I have the program (which I cannot share) that works but I need to replicate the data for each work-item such that they can work in parallel with same data. I have tried changing the data padding of the structure or alignment (which I quite get how it works but I can't find a simple and easy explanation of it) but now even the first version using this padding doesn't work.

I don't know what is the problem. Is it the padding/aligment? If so why my first version of the program works...

Is there anyone that has got a solution or a similiar issue?

My friend is doing the same thing on CUDA but he is fine with it. I need to use OpenCL and it just sucks honestly with all these limitations..

Thanks for anyone that will take the patience to help me.

Jeffrey_M_Intel1 · ‎07-31-2017

Not sure if this is the same thing, but I have had experiences like this when trying to figure out how to map the NDRange coordinates for work items back to buffer locations. It can be very tricky to figure out. Fortunately, Intel OpenCL has some very nice debugger capabilities.

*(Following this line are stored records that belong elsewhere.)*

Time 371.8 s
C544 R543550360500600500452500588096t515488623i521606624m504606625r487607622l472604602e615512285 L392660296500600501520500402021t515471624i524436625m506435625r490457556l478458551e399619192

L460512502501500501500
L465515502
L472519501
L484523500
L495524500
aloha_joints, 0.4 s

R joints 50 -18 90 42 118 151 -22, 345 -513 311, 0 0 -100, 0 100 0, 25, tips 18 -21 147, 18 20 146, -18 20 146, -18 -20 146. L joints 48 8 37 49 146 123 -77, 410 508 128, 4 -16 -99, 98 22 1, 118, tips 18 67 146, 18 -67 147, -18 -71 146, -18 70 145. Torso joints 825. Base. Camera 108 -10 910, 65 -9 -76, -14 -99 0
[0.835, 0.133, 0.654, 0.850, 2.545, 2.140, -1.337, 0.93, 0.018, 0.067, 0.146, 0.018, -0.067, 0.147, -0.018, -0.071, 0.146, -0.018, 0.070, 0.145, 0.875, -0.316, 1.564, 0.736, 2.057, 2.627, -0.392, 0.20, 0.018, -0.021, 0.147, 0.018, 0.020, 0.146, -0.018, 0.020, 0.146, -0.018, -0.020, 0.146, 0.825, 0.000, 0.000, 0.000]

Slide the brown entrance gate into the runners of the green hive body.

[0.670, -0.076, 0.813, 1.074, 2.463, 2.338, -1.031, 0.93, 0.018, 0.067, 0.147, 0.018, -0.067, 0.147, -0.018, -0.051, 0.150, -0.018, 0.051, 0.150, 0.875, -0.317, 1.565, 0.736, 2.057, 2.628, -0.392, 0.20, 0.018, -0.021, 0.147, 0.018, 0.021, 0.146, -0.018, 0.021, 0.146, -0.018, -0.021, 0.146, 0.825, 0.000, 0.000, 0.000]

For CPU: CodeBuilder can create a nice example with all paths set up for debugging within a few seconds.

For GPU, we have more documentation here: https://software.intel.com/en-us/articles/gpu-debugging-challenges-and-opportunities

Lorenzo_C_ · ‎08-03-2017

Jeffrey M. (Intel) wrote:

Not sure if this is the same thing, but I have had experiences like this when trying to figure out how to map the NDRange coordinates for work items back to buffer locations. It can be very tricky to figure out. Fortunately, Intel OpenCL has some very nice debugger capabilities.

For CPU: CodeBuilder can create a nice example with all paths set up for debugging within a few seconds.

For GPU, we have more documentation here: https://software.intel.com/en-us/articles/gpu-debugging-challenges-and-opportunities

I have tried setting up a new template project but it doesn't tell me anything new. Debugging doesn't show where it crashes.

I am now focusing on understanding why allocating memory two times per buffer makes the program fail even if I run the kernel with one work-item. So just allocating two times without touching anything else makes it fail on host code like if the data read from the kernel is wrong. What could it be? What's the best way to allocate structures contiguously in an array?